Все эти разновидности восприятия и тактильных ощущений зависят от облика конкретной книги, оказавшейся у вас в руках. Вот почему покупка нового издания горячо любимой книги – всегда немного отчуждение, если не предательство. Хорхе Луис Борхес, аргентинский писатель и литературный критик, весь труд которого связан с воображаемыми книгами, историями и невозможными библиотеками, заявлял, что интеллектуально не заинтересован «в физических аспектах книг». И все-таки в своих «Автобиографических заметках» он тепло вспоминает, что для него значило одно из изданий «Дон Кихота», книги, которую он изучал всю жизнь:
До сих пор помню красные томики с золотым тиснением издательства «Гарнье». В какой-то период отцовская библиотека была разрознена, и когда я прочитал «Кихота» в другом издании, у меня было чувство, будто это не настоящий «Дон Кихот». Позже один из друзей подарил мне издание «Гарнье» с теми же гравюрами, теми же примечаниями и с теми же опечатками. Все эти элементы для меня – часть книги; именно таким вижу я настоящего «Дон Кихота» [4].

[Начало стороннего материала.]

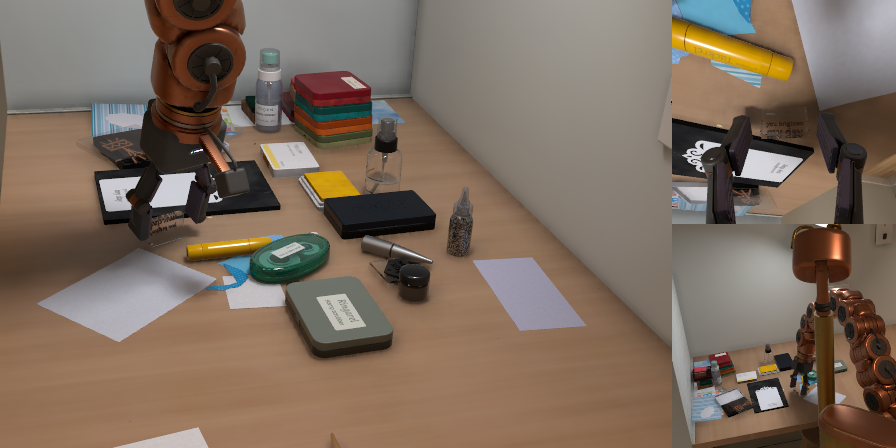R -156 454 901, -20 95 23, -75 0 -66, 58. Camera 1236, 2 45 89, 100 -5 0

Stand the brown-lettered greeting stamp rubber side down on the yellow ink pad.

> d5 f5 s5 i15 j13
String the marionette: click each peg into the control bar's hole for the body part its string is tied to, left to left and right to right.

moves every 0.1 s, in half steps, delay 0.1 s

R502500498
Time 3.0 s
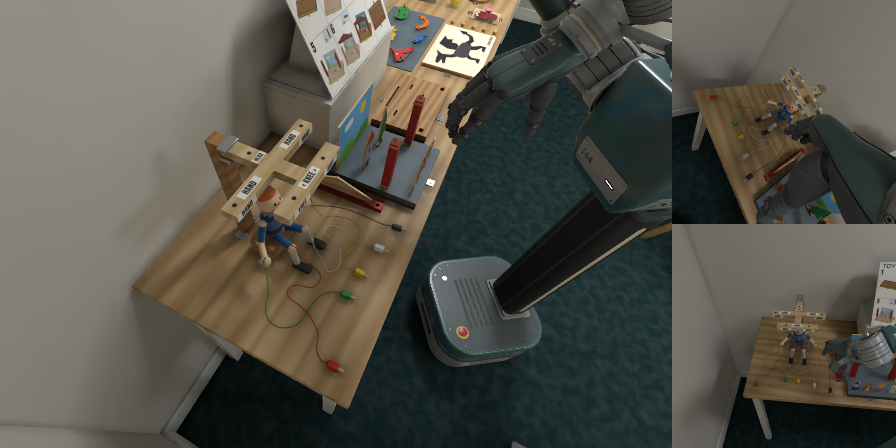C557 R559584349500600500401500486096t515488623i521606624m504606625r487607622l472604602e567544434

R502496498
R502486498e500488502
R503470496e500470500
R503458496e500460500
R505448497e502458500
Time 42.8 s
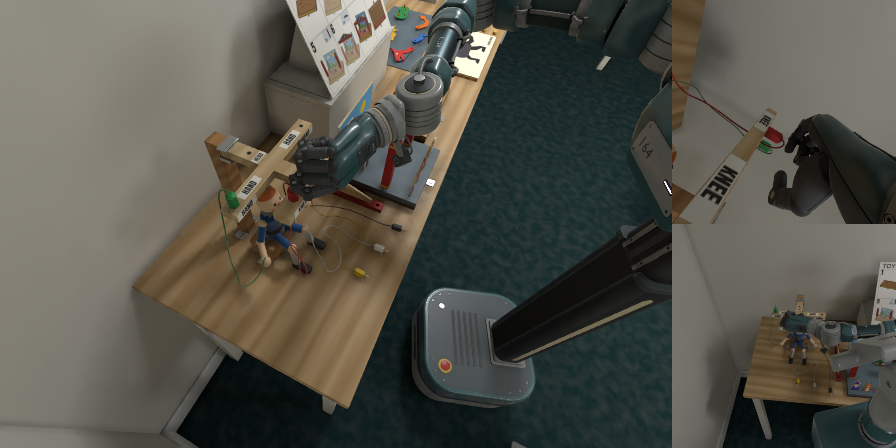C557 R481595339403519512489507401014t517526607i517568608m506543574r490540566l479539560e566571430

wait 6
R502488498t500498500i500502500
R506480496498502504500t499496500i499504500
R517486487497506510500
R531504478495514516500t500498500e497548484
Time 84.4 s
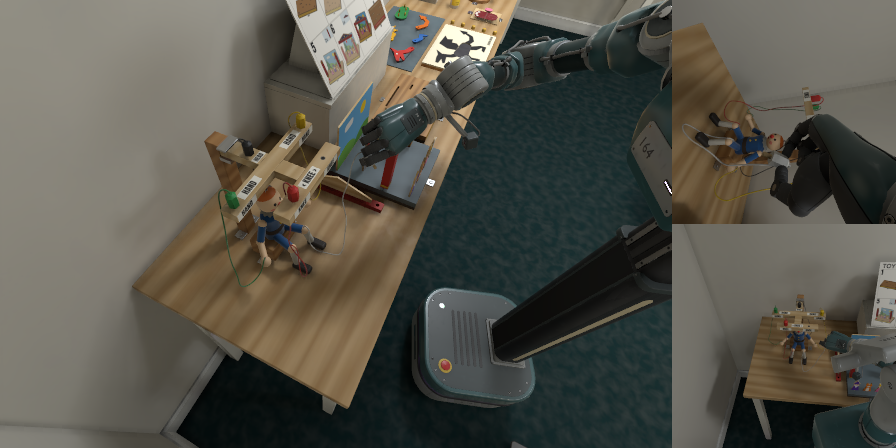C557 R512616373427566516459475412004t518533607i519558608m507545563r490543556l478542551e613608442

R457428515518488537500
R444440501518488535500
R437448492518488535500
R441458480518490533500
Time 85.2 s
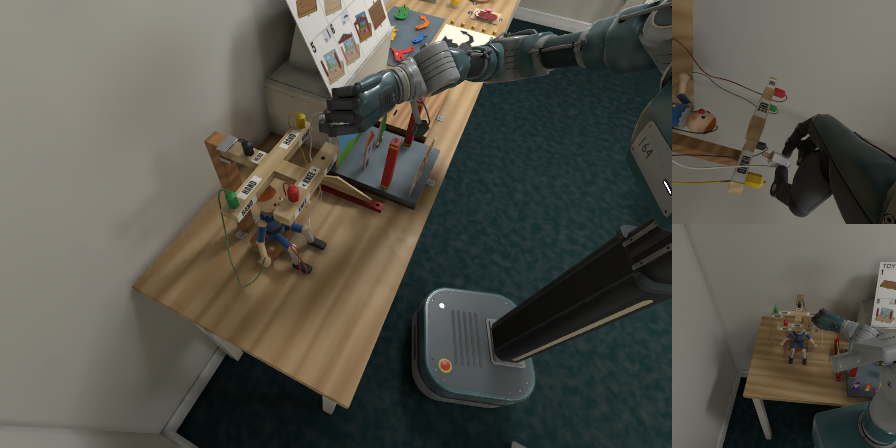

Да, эмоции зашкаливают, когда речь заходит о книгах и отношении к ним: выложив в соцсети фотографию толстого тома, разрезанного пополам, чтобы его было удобнее носить с собой, один человек тут же заработал прозвище «книгоубийцы». Спросите любую группу читателей о привычке делать заметки на полях своих книг или писать на них свое имя, и вы получите целый спектр твердо отстаиваемых мнений. Трудно представить, какой еще неодушевленный объект может возбуждать такие страсти. В 1644 году, по поводу ареста книготорговца Джона Лилберна за ввоз в страну подрывной литературы, Джон Мильтон, «в защиту свободы печати от цензуры», написал трактат «Ареопагитика», где были такие слова: «Книги – не мертвые совершенно вещи, а существа, содержащие в себе семена жизни» [5]. Жизнь в той же степени присуща их физической форме, в какой и метафизическому содержанию. И, как следует из этой широко известной фразы Мильтона, книжность – далеко не только удовольствие, доставляемое потребителю: далее мы увидим, как книги замещают собой человека-читателя, принимают на себя наказания, предназначенные ему; его нравственное вырождение, его падения. Материальность книг ставит их в центр серьезных споров о справедливости, свободе и культурной ценности.